Press release -
Companies recognize the strategic importance of ESG, but only one in thirteen think they are doing an excellent job on ESG compliance
- Roland Berger study: Corporate leaders today perceive ESG as a challenge second only to the task of managing inflation and price increases
- More than 70% of companies are legally obligated to meet ESG requirements; sustainability matters offer additional potential to add value when tackled strategically
- Best-in-class ESG performers have an organizational structure and corporate culture committed to ESG, as well as proactive engagement at leadership level and advanced technology
Munich, October 2024: Meeting ESG requirements and standards is perceived as one of the most pressing challenges to corporate organizations – surpassed only by the immediate concerns of inflation and price increases. Nevertheless, more than 40% of companies feel they are not yet performing well on ESG (Environment, Social, Governance), and only one in thirteen (7.6%) think they are doing an “excellent” job.

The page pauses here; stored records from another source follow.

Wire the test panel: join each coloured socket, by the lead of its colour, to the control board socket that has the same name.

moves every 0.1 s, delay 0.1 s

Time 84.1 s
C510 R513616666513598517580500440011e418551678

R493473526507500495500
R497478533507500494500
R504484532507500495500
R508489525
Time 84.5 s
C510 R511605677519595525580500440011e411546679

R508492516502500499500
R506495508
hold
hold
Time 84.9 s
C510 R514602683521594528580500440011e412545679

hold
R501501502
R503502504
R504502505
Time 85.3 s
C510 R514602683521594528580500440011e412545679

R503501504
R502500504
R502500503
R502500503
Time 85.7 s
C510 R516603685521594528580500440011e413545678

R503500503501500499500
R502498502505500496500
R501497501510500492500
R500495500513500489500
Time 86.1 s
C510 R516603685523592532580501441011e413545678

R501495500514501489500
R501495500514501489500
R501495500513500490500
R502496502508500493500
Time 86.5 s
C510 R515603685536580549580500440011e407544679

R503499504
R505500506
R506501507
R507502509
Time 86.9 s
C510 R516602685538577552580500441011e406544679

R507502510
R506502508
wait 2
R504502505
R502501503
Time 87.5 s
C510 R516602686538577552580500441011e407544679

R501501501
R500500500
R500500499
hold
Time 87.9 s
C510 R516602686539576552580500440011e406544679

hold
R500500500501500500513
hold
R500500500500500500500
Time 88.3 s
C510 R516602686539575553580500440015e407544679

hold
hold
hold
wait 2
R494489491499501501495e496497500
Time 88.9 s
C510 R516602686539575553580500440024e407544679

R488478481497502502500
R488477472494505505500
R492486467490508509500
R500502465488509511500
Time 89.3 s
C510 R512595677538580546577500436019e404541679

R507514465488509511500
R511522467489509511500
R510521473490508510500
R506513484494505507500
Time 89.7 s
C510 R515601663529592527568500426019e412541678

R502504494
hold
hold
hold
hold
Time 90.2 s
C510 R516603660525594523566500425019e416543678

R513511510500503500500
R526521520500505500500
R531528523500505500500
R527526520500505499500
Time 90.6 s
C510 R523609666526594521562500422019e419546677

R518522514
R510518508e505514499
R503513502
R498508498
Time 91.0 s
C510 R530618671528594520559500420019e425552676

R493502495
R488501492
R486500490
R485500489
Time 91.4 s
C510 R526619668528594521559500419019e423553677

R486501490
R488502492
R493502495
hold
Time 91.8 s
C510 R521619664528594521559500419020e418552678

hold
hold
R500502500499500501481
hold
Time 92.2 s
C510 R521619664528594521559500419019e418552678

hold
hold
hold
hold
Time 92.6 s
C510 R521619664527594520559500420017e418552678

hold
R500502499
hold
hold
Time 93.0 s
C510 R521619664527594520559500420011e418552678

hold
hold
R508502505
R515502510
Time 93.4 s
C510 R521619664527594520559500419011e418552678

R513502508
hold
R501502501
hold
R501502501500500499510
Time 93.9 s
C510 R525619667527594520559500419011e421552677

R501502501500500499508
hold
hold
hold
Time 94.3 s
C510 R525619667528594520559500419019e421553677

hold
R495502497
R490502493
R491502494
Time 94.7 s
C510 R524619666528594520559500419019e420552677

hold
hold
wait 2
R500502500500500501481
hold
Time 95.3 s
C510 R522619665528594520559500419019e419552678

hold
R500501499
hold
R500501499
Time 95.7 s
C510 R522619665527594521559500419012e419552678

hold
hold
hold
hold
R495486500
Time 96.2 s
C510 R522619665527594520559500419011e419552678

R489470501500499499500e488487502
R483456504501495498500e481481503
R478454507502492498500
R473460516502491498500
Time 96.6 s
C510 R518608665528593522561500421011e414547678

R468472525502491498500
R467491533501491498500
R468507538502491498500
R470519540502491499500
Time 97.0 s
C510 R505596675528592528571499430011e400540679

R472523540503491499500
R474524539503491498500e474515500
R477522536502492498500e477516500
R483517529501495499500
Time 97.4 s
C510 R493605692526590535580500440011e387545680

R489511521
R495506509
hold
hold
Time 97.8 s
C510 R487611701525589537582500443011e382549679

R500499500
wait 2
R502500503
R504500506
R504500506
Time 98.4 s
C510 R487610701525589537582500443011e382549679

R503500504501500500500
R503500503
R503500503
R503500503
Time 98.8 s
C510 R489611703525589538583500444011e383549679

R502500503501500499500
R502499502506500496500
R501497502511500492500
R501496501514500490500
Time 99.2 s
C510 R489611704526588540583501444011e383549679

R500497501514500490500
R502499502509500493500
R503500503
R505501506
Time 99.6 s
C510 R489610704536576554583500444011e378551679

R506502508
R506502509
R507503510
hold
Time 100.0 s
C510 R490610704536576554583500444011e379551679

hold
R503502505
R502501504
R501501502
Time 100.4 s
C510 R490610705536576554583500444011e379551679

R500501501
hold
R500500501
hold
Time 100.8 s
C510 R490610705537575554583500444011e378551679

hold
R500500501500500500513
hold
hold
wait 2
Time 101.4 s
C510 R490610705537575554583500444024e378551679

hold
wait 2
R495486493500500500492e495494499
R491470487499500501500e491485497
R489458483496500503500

These are among the findings of a Roland Berger study for which the authors surveyed managers and employees at 158 international companies to determine how ESG requirements are being implemented. The study also highlights what distinguishes the front-runners from those lagging behind on implementation: Crucial aspects are the right structures, informed and engaged leadership, advanced technologies, and a culture in which ESG principles are acknowledged and ingrained.
"More than 70% of European companies are legally required to comply with the EU's new Corporate Sustainability Reporting Directive (CSRD)," said Andreas Stocker, Partner at Roland Berger. "And even businesses that are not obligated must engage with it – for instance because their status as suppliers makes them indirectly impacted by it. That is why it is such an important topic for corporate leaders." In total, 23% of respondents cited meeting all ESG requirements and standards as the biggest challenge facing their company in the next three to five years, only marginally surpassed by the most critical challenge currently, which is managing inflation and price increases, cited by 25%. These are followed at some distance by digitalization (19%) and geopolitical risks (16%).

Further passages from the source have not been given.